Jonathan Vandiar

Personal information
- Full name: Jonathan David Vandiar
- Born: 25 April 1990 (age 36) Paarl, Western Cape
- Batting: Left-handed
- Bowling: Legbreak
- Role: Batsman

Career statistics
| Competition | FC | LA | T20 |
| Matches | 115 | 105 | 80 |
| Runs scored | 6423 | 3130 | 1,657 |
| Batting average | 37.56 | 32.26 | 23.01 |
| 100s/50s | 11/37 | 7/17 | 1/10 |
| Top score | 172* | 153 | 107* |
| Balls bowled | 652 | 72 | – |
| Wickets | 5 | 3 | – |
| Bowling average | 84.80 | 30.33 | – |
| 5 wickets in innings | 0 | 0 | – |
| 10 wickets in match | 0 | 0 | – |
| Best bowling | 2/12 | 3/42 | – |
| Catches/stumpings | 58/– | 26/– | 12/– |
- Source: ESPNcricinfo, 2 April 2025

= Jonathan Vandiar =

South African cricketer (born 1990)

Jonathan David Vandiar (born 25 April 1990) is a South African first-class cricketer who currently plays for the Titans Cricket Team. He played for Dolphins since 2007 season, but later opted a switch to the Highveld Lions Cricket Team, also representing South Africa at under-19 level. he was in the team that reached the 2008 under-19 World Cup Final against India and was the top run-scoring South African in the tournament.

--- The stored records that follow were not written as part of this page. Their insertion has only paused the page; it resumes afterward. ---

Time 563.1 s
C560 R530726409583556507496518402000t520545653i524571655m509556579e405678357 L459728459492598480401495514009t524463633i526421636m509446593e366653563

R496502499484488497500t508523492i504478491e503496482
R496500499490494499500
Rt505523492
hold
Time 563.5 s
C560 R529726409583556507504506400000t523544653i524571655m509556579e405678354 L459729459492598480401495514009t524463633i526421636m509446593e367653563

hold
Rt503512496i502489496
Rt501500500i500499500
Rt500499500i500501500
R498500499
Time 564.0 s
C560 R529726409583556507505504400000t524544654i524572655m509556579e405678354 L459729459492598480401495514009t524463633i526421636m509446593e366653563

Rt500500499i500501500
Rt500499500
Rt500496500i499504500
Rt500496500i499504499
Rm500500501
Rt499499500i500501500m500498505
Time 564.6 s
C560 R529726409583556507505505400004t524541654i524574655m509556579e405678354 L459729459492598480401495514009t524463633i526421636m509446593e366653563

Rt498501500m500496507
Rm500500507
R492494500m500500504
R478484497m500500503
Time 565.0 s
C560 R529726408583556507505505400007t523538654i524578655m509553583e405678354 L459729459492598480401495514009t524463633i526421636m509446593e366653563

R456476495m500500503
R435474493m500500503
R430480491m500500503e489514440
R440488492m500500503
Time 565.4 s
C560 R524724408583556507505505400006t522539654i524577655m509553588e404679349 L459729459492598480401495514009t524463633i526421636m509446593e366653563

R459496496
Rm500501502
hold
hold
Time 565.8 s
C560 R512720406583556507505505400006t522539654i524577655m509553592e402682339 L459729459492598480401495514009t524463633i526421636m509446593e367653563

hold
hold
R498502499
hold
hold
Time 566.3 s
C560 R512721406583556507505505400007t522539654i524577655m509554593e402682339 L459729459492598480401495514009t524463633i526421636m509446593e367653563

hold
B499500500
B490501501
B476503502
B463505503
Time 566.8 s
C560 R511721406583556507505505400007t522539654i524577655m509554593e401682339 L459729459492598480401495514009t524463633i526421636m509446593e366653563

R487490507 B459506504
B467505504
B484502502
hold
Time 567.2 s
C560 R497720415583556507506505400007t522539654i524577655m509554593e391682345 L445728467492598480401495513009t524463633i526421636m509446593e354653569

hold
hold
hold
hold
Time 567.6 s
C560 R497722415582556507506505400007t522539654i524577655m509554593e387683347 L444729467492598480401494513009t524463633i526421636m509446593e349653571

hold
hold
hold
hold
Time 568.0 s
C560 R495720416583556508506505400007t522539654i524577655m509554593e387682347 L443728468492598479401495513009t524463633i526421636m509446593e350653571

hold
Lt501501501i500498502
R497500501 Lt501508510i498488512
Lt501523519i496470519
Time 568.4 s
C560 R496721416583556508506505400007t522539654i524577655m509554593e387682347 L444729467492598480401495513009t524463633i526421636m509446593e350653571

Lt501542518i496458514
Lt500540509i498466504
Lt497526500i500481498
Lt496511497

Vandiar went on to represent South Africa A in various tours abroad and was selected in the preliminary squad for the cricket world cup. He was signed by Royal Challengers Bangalore for the 2011 Indian Premier League before moving back to the Dolphins in 2012 and later joining Titans in 2016. .

In August 2017, he was named in Jo'burg Giants' squad for the first season of the T20 Global League. However, in October 2017, Cricket South Africa initially postponed the tournament until November 2018, with it being cancelled soon after.

In June 2018, he was named in the squad for the Titans team for the 2018–19 season. He was the leading run-scorer for the Titans in the 2018–19 CSA 4-Day Franchise Series, with 449 runs in seven matches. In April 2021, he was named in Northern Cape's squad, ahead of the 2021–22 cricket season in South Africa.